Selten hatte ich so gute Laune, wenn ich vollkommen übermüdet von einer mehrtägigen Wein- und Gourmettour im schmuddelgrauen Berlin eingeflogen bin. Denn als erstes nahm ich die Nachricht wahr, dass Thomas Middelhoff nicht nur zu drei Jahren Knast verurteilt wurde, sondern wegen Fluchtgefahr auch sofort einsitzen muss. Der einst als Stern am deutschen Managerhimmel gefeierte Middelhoff wurde auf das reduziert, was er ist: Ein geld- und prunksüchtiger Herrenreiter, der es für normal hält, einen Konzern mit Tausenden von Beschäftigten gegen die Wand zu fahren und sich dennoch auf deren Kosten mit Privatjets und Hubschraubern durch die Welt kutschieren zu lassen. Vielleicht eine kleine Genugtuung für die Karstadt-Mitarbeiter, die nach ihm den ähnlich bigotten Nicolas Berggruen ertragen mussten und nunmehr von dem „knallharten Sanierer“ René Benko auf die Schlachtbank der sozialen Marktwirtschaft geführt werden sollen. Hoffentlich verschwinden morgen ein paar Kisten Champagner in den Karstadt-Filialen, um einigen von Entlassung bedrohten Verkäuferinnen die Gelegenheit zu geben, ein Gläschen auf Middelhoff zu trinken. Mögen ihm noch viele Abzocker, Aasgeier und Heuschrecken in den Knast folgen, schließlich braucht Uli Hoeneß ja Doppelkopfpartner.
Das mit Middelhoff trifft sich irgendwie gut, denn ich wollte ohnehin über Schweinebacken schreiben.In den vergangenen Wochen habe ich mich nicht nur wie üblich in Berlin-Moabit und Wandlitz aufgehalten, sondern auch in Portugal und Frankreich. Weniges verbindet diese Orte außer – Schweinebacken! Damit meine ich jetzt weder Middelhoff, noch korrupte Politiker, arrogante Bahn-Manager oder – speziell in Moabit – asoziale Kiezchauvinisten, sondern jenes wohl edelste Teil des Schweines, welches mir bis vor einigen Jahren vollkommen unbekannt war.
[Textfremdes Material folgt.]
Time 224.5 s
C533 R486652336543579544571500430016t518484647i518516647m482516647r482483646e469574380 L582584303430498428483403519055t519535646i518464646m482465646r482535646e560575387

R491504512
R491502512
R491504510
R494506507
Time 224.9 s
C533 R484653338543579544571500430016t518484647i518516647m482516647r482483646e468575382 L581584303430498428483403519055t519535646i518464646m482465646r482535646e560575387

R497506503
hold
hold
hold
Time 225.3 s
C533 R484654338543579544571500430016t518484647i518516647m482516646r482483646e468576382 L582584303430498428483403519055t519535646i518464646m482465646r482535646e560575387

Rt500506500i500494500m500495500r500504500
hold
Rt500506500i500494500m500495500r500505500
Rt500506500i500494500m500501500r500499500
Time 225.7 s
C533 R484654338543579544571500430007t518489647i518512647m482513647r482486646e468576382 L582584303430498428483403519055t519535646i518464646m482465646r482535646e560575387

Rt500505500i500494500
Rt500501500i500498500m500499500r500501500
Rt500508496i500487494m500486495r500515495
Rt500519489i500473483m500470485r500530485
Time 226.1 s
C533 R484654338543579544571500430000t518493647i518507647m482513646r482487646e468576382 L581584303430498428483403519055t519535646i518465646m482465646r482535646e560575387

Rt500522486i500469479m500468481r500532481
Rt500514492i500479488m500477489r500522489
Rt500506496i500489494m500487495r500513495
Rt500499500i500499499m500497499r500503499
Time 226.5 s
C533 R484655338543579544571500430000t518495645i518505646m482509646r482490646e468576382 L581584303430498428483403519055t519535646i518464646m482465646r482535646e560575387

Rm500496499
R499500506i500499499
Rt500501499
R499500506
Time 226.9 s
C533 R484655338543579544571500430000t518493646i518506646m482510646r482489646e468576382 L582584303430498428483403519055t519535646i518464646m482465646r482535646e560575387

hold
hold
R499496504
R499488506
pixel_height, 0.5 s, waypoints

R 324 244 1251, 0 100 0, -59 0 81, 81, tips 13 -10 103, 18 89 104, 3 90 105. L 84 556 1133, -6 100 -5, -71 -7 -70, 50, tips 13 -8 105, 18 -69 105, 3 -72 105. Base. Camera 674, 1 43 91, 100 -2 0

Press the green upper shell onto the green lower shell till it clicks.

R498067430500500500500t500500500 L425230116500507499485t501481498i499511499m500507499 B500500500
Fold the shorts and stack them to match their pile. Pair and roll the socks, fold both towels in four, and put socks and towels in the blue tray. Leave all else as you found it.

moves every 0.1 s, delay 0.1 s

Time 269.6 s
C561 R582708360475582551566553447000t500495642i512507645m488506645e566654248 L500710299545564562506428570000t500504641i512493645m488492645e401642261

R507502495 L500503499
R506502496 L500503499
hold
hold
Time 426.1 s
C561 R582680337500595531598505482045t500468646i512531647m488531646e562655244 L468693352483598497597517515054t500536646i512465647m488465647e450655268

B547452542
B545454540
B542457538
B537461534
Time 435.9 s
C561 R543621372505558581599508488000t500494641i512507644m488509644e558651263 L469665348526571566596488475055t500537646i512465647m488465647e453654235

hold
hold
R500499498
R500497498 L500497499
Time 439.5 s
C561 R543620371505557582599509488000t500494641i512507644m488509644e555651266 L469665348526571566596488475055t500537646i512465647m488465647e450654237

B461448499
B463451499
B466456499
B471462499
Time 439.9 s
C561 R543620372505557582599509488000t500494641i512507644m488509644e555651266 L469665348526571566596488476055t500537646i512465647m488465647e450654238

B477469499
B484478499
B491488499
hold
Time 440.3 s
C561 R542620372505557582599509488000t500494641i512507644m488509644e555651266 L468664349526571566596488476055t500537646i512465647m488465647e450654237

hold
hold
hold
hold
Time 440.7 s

Wandlitz streichen wir mal, denn den armen Doping-Schweinen aus märkischer Massentierhaltung oder vielmehr ihren Produzenten traue ich schon lange nicht mehr über den Weg. Wenn es aber um halbwilde, im Freiland aufgezogene Bigorre-Schweine aus den Pyrenäen oder Porco ibérico aus dem Alentejo geht, geraten meine auf weitgehenden Schweinefleischabstinenz beruhenden Ernährungsprinzipien gewaltig ins Wanken. Diese schwarzen Rassen ernähren sich hauptsächlich von Eicheln, Kastanien und manchmal auch Oliven und nehmen während ihres entspannten Schweinelebens auch reichlich Wildkräuter zu sich. Und das bis zu 16 Monate lang, während ihre Artgenossen in den Mastställen meistens wenig älter als ein halbes Jahr werden.
Gut zubereitete Schweinebacken von artgerecht gehaltenen Tieren sind unfassbar zart, manchmal fast schon mürbe, aber aufgrund der feinen Fettadern nie trocken. Geschmort in Rotwein ein sagenhafter Genuss. In einigen Regionen Portugals und Frankreichs ist das Bestandteil der Volksküche, während die doofen Deutschen ja lieber aufgepumpte, wässrige Schnitzel oder langweilige Filets vertilgen.